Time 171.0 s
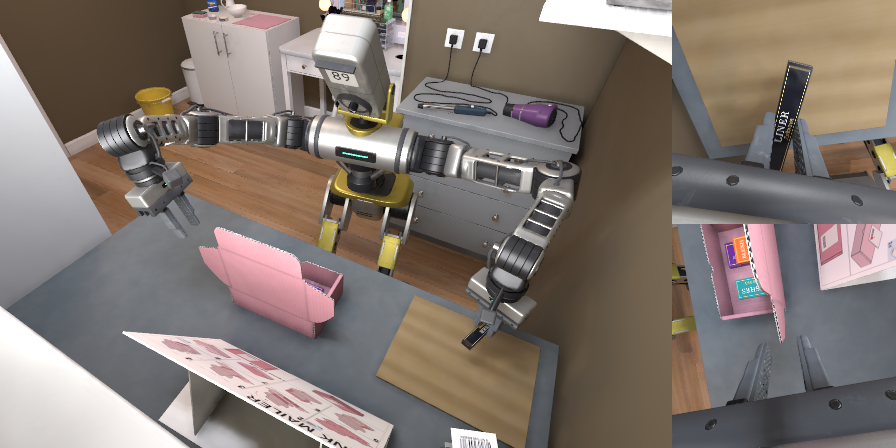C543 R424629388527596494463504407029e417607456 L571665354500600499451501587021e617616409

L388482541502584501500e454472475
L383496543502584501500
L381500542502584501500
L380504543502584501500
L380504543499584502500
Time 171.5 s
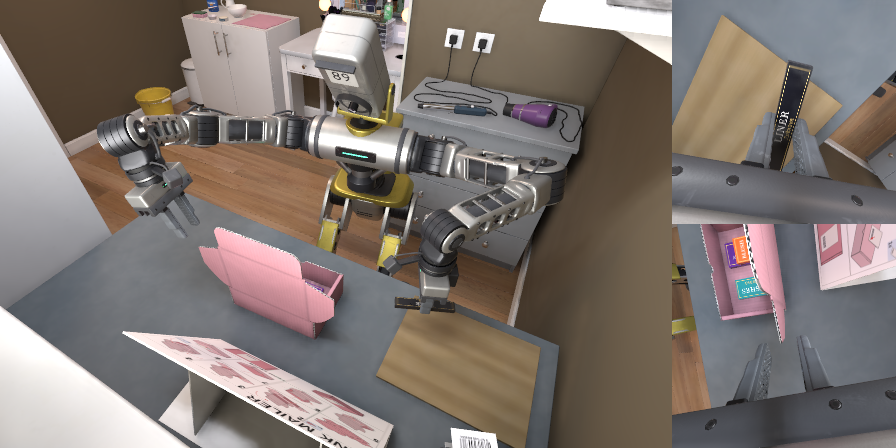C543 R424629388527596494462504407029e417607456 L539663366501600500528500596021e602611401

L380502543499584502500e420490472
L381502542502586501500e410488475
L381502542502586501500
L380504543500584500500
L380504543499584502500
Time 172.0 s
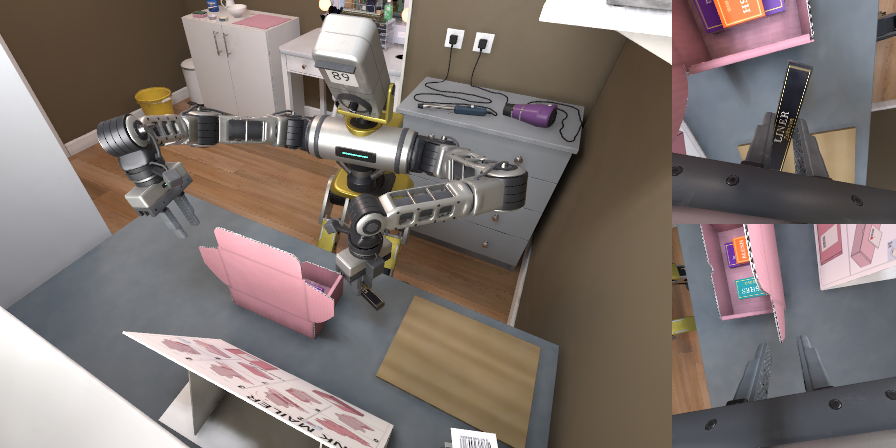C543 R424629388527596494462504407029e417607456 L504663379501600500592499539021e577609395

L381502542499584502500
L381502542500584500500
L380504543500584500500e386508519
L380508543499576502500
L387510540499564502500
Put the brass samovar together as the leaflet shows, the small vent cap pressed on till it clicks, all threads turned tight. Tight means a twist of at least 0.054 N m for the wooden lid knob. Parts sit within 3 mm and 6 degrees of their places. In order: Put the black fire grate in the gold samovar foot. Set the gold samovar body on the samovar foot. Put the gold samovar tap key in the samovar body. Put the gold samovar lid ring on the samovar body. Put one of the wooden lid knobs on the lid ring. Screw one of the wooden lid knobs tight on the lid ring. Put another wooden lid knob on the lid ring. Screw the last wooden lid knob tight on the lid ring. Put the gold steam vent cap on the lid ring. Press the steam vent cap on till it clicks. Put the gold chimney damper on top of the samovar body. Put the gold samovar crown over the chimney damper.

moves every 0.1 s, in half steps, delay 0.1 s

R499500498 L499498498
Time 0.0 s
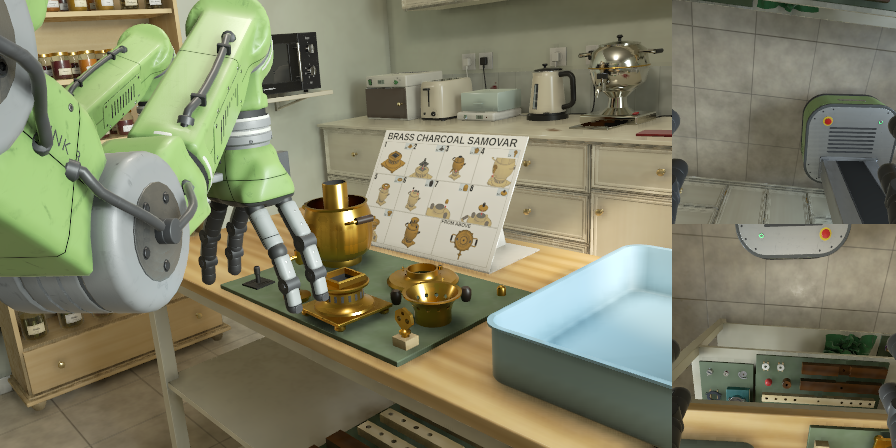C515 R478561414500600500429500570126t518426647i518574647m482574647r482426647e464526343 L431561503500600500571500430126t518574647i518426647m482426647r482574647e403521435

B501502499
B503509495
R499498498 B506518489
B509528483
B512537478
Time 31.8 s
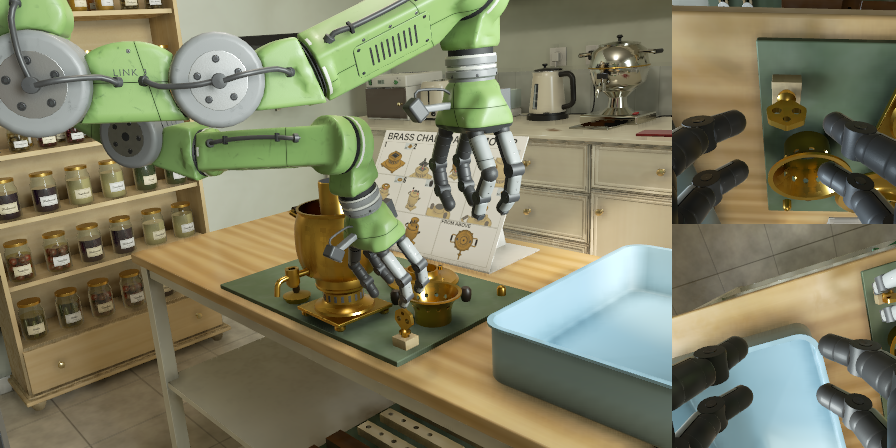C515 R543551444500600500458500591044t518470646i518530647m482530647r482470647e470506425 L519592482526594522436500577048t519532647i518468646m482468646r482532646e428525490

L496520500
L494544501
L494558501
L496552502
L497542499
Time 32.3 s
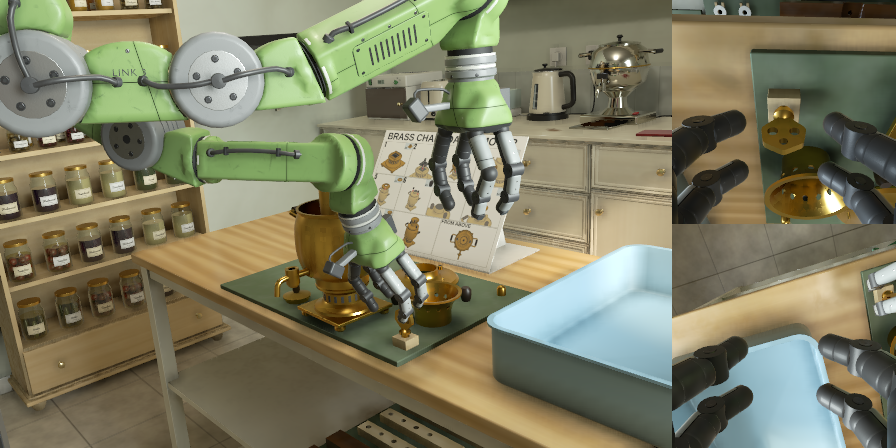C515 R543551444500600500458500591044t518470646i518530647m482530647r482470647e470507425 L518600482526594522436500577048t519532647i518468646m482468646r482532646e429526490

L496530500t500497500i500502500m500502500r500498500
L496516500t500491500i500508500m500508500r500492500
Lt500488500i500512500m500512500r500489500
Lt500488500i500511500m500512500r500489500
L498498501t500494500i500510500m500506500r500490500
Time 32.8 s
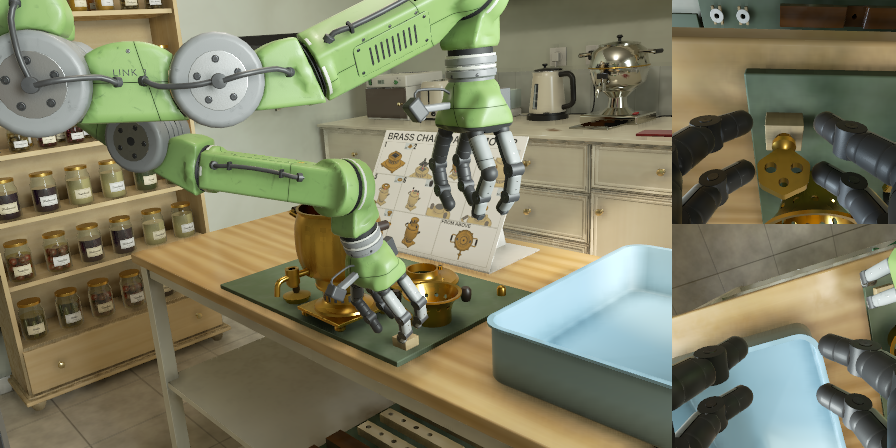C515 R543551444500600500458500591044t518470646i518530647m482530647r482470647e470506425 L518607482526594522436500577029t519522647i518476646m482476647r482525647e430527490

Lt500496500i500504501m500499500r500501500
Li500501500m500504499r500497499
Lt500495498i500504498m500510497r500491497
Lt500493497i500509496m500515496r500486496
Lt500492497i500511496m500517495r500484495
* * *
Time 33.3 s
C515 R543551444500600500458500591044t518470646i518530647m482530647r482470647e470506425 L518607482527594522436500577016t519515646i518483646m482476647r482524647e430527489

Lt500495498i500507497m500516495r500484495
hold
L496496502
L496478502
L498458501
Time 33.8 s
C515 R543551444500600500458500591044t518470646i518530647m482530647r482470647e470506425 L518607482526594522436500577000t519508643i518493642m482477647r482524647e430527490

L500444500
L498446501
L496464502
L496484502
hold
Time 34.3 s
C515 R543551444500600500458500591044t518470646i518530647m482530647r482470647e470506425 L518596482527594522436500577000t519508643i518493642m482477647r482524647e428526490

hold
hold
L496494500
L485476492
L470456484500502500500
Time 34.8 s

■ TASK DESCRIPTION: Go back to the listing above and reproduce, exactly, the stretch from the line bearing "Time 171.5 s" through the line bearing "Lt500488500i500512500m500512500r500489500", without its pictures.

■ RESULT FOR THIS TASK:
Time 171.5 s
C543 R424629388527596494462504407029e417607456 L539663366501600500528500596021e602611401

L380502543499584502500e420490472
L381502542502586501500e410488475
L381502542502586501500
L380504543500584500500
L380504543499584502500
Time 172.0 s
C543 R424629388527596494462504407029e417607456 L504663379501600500592499539021e577609395

L381502542499584502500
L381502542500584500500
L380504543500584500500e386508519
L380508543499576502500
L387510540499564502500
Put the brass samovar together as the leaflet shows, the small vent cap pressed on till it clicks, all threads turned tight. Tight means a twist of at least 0.054 N m for the wooden lid knob. Parts sit within 3 mm and 6 degrees of their places. In order: Put the black fire grate in the gold samovar foot. Set the gold samovar body on the samovar foot. Put the gold samovar tap key in the samovar body. Put the gold samovar lid ring on the samovar body. Put one of the wooden lid knobs on the lid ring. Screw one of the wooden lid knobs tight on the lid ring. Put another wooden lid knob on the lid ring. Screw the last wooden lid knob tight on the lid ring. Put the gold steam vent cap on the lid ring. Press the steam vent cap on till it clicks. Put the gold chimney damper on top of the samovar body. Put the gold samovar crown over the chimney damper.

moves every 0.1 s, in half steps, delay 0.1 s

R499500498 L499498498
Time 0.0 s
C515 R478561414500600500429500570126t518426647i518574647m482574647r482426647e464526343 L431561503500600500571500430126t518574647i518426647m482426647r482574647e403521435

B501502499
B503509495
R499498498 B506518489
B509528483
B512537478
Time 31.8 s
C515 R543551444500600500458500591044t518470646i518530647m482530647r482470647e470506425 L519592482526594522436500577048t519532647i518468646m482468646r482532646e428525490

L496520500
L494544501
L494558501
L496552502
L497542499
Time 32.3 s
C515 R543551444500600500458500591044t518470646i518530647m482530647r482470647e470507425 L518600482526594522436500577048t519532647i518468646m482468646r482532646e429526490

L496530500t500497500i500502500m500502500r500498500
L496516500t500491500i500508500m500508500r500492500
Lt500488500i500512500m500512500r500489500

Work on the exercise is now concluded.